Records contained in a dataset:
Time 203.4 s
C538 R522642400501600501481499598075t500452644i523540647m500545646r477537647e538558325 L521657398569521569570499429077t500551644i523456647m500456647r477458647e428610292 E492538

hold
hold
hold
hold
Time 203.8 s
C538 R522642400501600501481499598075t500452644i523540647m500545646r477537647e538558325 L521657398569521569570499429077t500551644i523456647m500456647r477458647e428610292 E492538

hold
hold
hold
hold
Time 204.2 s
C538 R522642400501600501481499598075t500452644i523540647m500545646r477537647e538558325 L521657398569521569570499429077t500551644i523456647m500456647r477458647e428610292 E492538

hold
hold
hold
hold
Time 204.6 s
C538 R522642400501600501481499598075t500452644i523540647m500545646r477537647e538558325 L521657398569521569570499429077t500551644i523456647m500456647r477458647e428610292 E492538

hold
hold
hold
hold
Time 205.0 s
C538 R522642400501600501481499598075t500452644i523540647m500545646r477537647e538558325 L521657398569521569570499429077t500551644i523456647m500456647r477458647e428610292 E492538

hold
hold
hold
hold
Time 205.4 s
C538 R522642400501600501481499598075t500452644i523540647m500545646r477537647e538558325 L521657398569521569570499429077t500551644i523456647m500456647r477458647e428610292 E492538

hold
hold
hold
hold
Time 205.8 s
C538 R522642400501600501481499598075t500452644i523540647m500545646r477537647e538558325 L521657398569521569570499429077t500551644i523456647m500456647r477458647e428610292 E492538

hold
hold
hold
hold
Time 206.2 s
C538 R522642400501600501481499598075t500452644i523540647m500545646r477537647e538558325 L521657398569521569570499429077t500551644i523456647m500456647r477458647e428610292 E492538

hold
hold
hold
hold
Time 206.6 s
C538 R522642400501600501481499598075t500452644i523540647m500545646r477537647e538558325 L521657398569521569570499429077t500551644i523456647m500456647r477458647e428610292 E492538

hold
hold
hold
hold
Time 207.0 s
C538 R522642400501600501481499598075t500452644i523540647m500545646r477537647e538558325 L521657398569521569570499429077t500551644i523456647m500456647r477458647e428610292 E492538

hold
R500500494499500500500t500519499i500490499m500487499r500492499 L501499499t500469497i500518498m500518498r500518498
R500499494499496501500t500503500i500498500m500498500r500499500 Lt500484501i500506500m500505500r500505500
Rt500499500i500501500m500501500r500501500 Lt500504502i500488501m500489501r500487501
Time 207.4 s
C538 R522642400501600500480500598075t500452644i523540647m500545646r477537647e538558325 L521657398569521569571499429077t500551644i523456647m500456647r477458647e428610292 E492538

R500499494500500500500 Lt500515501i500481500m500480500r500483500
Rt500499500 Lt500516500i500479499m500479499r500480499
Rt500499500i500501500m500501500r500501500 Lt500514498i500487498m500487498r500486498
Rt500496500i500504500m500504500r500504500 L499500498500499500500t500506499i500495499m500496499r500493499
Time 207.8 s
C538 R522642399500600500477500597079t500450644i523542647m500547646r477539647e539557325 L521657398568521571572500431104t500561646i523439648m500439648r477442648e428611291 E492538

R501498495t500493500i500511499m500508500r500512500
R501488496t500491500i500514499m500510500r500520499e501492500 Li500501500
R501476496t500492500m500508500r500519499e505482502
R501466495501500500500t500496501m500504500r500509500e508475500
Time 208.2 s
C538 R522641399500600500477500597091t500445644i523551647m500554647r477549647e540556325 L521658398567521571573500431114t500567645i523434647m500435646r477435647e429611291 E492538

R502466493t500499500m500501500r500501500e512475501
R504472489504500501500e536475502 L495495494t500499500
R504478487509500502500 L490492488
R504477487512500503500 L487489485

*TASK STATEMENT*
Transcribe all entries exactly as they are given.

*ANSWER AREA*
Time 203.4 s
C538 R522642400501600501481499598075t500452644i523540647m500545646r477537647e538558325 L521657398569521569570499429077t500551644i523456647m500456647r477458647e428610292 E492538

hold
hold
hold
hold
Time 203.8 s
C538 R522642400501600501481499598075t500452644i523540647m500545646r477537647e538558325 L521657398569521569570499429077t500551644i523456647m500456647r477458647e428610292 E492538

hold
hold
hold
hold
Time 204.2 s
C538 R522642400501600501481499598075t500452644i523540647m500545646r477537647e538558325 L521657398569521569570499429077t500551644i523456647m500456647r477458647e428610292 E492538

hold
hold
hold
hold
Time 204.6 s
C538 R522642400501600501481499598075t500452644i523540647m500545646r477537647e538558325 L521657398569521569570499429077t500551644i523456647m500456647r477458647e428610292 E492538

hold
hold
hold
hold
Time 205.0 s
C538 R522642400501600501481499598075t500452644i523540647m500545646r477537647e538558325 L521657398569521569570499429077t500551644i523456647m500456647r477458647e428610292 E492538

hold
hold
hold
hold
Time 205.4 s
C538 R522642400501600501481499598075t500452644i523540647m500545646r477537647e538558325 L521657398569521569570499429077t500551644i523456647m500456647r477458647e428610292 E492538

hold
hold
hold
hold
Time 205.8 s
C538 R522642400501600501481499598075t500452644i523540647m500545646r477537647e538558325 L521657398569521569570499429077t500551644i523456647m500456647r477458647e428610292 E492538

hold
hold
hold
hold
Time 206.2 s
C538 R522642400501600501481499598075t500452644i523540647m500545646r477537647e538558325 L521657398569521569570499429077t500551644i523456647m500456647r477458647e428610292 E492538

hold
hold
hold
hold
Time 206.6 s
C538 R522642400501600501481499598075t500452644i523540647m500545646r477537647e538558325 L521657398569521569570499429077t500551644i523456647m500456647r477458647e428610292 E492538

hold
hold
hold
hold
Time 207.0 s
C538 R522642400501600501481499598075t500452644i523540647m500545646r477537647e538558325 L521657398569521569570499429077t500551644i523456647m500456647r477458647e428610292 E492538

hold
R500500494499500500500t500519499i500490499m500487499r500492499 L501499499t500469497i500518498m500518498r500518498
R500499494499496501500t500503500i500498500m500498500r500499500 Lt500484501i500506500m500505500r500505500
Rt500499500i500501500m500501500r500501500 Lt500504502i500488501m500489501r500487501
Time 207.4 s
C538 R522642400501600500480500598075t500452644i523540647m500545646r477537647e538558325 L521657398569521569571499429077t500551644i523456647m500456647r477458647e428610292 E492538

R500499494500500500500 Lt500515501i500481500m500480500r500483500
Rt500499500 Lt500516500i500479499m500479499r500480499
Rt500499500i500501500m500501500r500501500 Lt500514498i500487498m500487498r500486498
Rt500496500i500504500m500504500r500504500 L499500498500499500500t500506499i500495499m500496499r500493499
Time 207.8 s
C538 R522642399500600500477500597079t500450644i523542647m500547646r477539647e539557325 L521657398568521571572500431104t500561646i523439648m500439648r477442648e428611291 E492538

R501498495t500493500i500511499m500508500r500512500
R501488496t500491500i500514499m500510500r500520499e501492500 Li500501500
R501476496t500492500m500508500r500519499e505482502
R501466495501500500500t500496501m500504500r500509500e508475500
Time 208.2 s
C538 R522641399500600500477500597091t500445644i523551647m500554647r477549647e540556325 L521658398567521571573500431114t500567645i523434647m500435646r477435647e429611291 E492538

R502466493t500499500m500501500r500501500e512475501
R504472489504500501500e536475502 L495495494t500499500
R504478487509500502500 L490492488
R504477487512500503500 L487489485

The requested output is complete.